Naomi Oreskes has a recent article in the New York Times called Playing Dumb on Climate Change. The article discusses statistical significance and, in particular, Type I (false positive) and Type II (false negative) errors. The basic point being made is that scientists would typically aim to avoid Type I errors (don’t make a scientific claim unless you’re pretty confident that you’re correct) while in a risk assessment scenario one might be more conscious of making a Type II error (don’t claim there isn’t a chance of something severe happening when it’s possible that there is).
So, the basic argument that Naomi Oreskes seems to be making is that scientists should be willing to speak out about the risks of climate change even if they aren’t confident (in a statistical sense) about what will actually happen. Personally, I thought the argument seemed perfectly reasonable. It does, however, seem to have some others rather up in arms. Most of the argument against this seems to be claims that Naomi Oreskes doesn’t understand statistics, but it’s hard not to interpret the criticisms as being based on a desire to encourage scientists not to speak out about the risks associated with climate change.
However, I thought I might make some additional comments that are based on the possible – but maybe unlikely – chance that much of the disagreement is cultural (in an academic/research sense, rather than societal sense). To me, and possibly to most physical scientists, statistics is simply a tool. It allows you to extract information from datasets and, as discussed in Naomi Oreskes’ article, to gain some idea of how confident one can be in one’s analysis.

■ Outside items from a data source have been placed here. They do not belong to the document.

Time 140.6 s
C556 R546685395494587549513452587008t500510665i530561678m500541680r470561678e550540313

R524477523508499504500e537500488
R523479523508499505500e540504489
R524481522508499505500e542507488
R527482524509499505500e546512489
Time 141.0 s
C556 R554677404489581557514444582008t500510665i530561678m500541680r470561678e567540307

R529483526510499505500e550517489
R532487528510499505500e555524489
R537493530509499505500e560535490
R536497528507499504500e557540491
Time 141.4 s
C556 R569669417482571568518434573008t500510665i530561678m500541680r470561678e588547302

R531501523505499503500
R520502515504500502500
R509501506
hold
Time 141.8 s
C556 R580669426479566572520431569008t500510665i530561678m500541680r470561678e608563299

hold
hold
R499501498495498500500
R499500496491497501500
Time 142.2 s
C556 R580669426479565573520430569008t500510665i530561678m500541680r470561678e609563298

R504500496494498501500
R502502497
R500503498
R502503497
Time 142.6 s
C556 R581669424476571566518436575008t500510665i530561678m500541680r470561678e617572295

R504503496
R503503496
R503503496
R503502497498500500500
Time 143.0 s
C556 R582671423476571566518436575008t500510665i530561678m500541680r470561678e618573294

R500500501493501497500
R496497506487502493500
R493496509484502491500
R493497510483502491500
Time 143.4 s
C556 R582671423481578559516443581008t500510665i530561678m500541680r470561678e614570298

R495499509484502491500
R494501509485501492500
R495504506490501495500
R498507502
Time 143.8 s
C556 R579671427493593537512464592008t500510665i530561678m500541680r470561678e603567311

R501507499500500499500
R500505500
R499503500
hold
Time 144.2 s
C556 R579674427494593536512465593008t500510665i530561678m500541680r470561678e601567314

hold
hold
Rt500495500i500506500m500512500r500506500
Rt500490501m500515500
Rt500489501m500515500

However, statistics is not the be all and end all of data analysis and, in some cases, isn’t even really used. I don’t (and this may seem obvious 😉 ) use formal statistical analysis very often. Much of what I do is to consider a particular physical system and to try and understand how it will evolve under certain conditions. If I want to understand which conditions are most likely to match reality, then using statistics becomes an important part of the analysis, but I don’t need to use formal statistics if all I want to know is what happens if something changes.
However, even in the case where one is using formal statistics, one still has to be careful of how to interpret the results. If a statistical analysis suggests that a model is consistent with observations, but you know that the model violates one of the fundamental laws of physics, you would reject that model despite the statistical analysis. On the other hand, if you’re considering a simple system where you’re confident that you understand the underlying physics well, you wouldn’t reject your model if the statistical analysis suggested that the model was inconsistent with the data – you’d probably check, or improve, the data.
I guess what I’m getting at is that in the physical sciences you have much more than just statistics; you also have the laws of physics which you can use together with, and in the absence of, statistics. Of course, I’m not trying to suggest that statistics isn’t important or useful, simply that we can be confident about our understanding of a physical system without necessarily needing to resort to, or rely on, statistical tests.
I had a brief discussion about this with Michael Tobis in the comments on his post about Naomi Oreskes’s article. I thought I’d end with something that Michael said that I’ve pondered myself and that may be relevant to this whole discussion.
The obsession with “the attribution question” has been driven by (political) denialism using (statistical) frequentism as a weapon. Reason is fundamentally Bayesian, and frequentism should be considered just a weird corner of Bayesian thought.